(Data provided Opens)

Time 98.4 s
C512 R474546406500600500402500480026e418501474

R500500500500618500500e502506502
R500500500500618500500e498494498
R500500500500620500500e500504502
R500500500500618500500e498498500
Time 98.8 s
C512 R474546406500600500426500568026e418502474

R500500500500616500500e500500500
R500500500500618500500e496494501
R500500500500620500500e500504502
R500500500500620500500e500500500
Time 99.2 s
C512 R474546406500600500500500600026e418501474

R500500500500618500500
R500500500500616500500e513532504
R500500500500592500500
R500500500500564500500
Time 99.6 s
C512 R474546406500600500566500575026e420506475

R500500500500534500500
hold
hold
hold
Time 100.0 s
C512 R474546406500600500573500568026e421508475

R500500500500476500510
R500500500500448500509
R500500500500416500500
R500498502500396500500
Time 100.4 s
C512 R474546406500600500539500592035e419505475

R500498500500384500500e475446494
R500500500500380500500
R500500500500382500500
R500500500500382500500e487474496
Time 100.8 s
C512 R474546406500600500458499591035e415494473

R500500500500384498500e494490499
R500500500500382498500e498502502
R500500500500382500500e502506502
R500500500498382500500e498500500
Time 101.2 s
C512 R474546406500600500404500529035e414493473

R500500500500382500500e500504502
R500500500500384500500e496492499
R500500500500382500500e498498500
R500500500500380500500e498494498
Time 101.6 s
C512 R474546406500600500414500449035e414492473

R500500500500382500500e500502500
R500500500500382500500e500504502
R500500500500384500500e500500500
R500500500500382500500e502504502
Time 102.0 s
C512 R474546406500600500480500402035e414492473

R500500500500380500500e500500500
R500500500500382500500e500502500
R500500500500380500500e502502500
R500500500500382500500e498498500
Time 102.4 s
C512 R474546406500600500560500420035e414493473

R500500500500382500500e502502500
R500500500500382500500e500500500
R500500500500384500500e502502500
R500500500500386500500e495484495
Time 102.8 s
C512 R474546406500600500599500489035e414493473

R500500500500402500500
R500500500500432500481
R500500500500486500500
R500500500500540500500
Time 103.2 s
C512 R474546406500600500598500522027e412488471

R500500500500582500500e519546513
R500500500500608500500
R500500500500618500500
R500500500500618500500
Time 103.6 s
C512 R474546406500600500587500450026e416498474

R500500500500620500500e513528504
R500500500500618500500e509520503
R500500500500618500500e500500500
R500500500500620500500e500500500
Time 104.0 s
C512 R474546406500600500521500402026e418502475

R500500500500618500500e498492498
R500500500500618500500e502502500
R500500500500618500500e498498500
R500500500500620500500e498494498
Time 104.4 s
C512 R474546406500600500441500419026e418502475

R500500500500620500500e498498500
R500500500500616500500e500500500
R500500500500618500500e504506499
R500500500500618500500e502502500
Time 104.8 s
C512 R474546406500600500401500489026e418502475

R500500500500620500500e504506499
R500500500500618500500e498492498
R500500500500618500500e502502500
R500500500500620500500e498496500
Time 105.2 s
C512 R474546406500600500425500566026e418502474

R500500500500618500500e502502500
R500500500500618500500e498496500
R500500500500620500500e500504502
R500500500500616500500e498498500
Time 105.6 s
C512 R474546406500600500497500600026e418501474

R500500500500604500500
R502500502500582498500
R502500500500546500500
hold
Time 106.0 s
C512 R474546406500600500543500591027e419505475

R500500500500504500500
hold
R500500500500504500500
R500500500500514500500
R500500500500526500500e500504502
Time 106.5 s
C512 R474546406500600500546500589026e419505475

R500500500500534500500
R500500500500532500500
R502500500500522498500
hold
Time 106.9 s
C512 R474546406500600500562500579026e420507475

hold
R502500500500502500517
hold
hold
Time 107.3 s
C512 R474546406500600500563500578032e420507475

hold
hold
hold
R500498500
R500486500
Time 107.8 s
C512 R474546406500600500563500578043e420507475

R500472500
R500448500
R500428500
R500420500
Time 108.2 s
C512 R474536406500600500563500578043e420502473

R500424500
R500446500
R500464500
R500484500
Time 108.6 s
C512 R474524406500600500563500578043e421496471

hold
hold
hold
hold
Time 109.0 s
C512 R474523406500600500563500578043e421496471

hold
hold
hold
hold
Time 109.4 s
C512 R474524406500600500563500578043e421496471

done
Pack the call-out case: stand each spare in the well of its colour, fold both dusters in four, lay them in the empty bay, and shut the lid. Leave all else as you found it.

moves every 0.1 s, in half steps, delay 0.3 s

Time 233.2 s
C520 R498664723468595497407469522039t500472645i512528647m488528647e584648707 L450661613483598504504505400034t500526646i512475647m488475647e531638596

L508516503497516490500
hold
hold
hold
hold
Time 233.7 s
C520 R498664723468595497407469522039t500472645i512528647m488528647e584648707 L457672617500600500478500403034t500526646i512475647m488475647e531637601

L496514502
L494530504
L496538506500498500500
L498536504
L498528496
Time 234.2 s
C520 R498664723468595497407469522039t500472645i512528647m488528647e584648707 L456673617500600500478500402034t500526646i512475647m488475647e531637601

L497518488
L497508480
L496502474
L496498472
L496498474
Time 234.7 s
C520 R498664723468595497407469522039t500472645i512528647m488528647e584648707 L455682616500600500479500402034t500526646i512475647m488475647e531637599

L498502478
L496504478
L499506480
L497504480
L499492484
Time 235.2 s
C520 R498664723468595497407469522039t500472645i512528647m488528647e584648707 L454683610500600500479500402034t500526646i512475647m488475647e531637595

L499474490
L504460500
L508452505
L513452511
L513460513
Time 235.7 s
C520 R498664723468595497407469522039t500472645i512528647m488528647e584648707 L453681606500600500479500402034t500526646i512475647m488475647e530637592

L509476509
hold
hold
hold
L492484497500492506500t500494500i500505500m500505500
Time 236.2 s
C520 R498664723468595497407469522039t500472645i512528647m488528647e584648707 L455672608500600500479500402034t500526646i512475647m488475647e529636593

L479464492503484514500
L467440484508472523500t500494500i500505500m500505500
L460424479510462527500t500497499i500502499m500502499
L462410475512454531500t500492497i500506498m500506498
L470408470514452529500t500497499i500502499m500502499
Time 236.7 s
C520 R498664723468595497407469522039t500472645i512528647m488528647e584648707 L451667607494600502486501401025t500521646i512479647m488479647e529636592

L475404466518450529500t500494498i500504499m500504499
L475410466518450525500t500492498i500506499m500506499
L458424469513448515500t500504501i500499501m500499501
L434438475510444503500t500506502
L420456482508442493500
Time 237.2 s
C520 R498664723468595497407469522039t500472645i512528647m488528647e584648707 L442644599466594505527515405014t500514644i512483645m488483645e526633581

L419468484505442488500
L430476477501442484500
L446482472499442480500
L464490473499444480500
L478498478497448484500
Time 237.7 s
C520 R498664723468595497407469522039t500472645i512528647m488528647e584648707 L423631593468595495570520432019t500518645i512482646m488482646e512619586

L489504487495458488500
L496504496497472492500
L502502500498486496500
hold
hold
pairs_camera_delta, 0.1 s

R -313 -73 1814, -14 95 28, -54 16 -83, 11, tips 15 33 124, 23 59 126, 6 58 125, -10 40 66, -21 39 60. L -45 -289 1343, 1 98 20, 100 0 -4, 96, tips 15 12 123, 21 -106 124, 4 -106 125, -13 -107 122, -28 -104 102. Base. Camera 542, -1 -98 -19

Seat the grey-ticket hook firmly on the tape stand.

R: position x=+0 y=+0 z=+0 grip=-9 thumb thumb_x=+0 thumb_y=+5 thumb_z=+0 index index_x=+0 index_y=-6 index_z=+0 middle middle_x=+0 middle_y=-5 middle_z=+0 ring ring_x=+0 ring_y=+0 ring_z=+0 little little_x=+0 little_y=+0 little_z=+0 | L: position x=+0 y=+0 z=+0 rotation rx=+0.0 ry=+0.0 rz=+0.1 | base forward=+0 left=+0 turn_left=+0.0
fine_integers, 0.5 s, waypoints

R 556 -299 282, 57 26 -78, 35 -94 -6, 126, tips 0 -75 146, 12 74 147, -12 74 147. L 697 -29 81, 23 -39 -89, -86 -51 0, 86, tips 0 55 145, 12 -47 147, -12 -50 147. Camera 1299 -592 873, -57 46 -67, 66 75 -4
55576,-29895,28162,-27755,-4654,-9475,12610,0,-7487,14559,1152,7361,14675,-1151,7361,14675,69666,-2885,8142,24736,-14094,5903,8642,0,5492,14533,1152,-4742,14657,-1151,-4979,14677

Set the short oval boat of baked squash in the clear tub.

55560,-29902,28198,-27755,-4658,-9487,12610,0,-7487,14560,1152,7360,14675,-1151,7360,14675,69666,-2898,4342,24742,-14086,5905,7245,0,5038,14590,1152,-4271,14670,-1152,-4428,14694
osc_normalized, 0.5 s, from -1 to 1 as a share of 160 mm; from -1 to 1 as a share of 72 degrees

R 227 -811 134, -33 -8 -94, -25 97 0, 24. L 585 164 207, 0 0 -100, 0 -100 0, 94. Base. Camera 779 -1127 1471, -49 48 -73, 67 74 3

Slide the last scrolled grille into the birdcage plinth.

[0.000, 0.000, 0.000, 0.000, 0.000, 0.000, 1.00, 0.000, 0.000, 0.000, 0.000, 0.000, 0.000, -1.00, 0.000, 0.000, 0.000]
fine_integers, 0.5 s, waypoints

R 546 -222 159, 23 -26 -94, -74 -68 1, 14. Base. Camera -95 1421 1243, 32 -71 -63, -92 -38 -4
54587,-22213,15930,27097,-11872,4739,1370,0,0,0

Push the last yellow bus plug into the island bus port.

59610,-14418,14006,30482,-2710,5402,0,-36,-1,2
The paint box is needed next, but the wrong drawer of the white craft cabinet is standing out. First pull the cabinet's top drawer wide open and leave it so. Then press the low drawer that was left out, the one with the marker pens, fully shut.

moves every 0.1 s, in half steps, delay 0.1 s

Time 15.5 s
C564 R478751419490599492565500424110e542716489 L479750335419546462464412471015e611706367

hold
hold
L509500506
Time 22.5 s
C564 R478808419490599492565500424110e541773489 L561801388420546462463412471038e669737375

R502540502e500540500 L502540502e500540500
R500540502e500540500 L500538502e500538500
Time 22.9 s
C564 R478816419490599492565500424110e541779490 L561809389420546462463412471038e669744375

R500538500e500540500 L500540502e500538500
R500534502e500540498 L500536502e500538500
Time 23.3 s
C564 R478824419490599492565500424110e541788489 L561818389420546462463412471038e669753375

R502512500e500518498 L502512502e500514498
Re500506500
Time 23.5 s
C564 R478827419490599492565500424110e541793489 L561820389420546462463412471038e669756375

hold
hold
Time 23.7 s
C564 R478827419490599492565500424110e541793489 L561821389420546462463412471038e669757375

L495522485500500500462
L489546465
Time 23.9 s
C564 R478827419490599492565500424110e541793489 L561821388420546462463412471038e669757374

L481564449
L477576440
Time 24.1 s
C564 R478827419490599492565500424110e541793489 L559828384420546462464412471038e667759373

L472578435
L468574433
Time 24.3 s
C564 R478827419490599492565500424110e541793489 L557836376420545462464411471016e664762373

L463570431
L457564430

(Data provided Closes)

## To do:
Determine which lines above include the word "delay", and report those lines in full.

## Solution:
moves every 0.1 s, in half steps, delay 0.3 s
moves every 0.1 s, in half steps, delay 0.1 s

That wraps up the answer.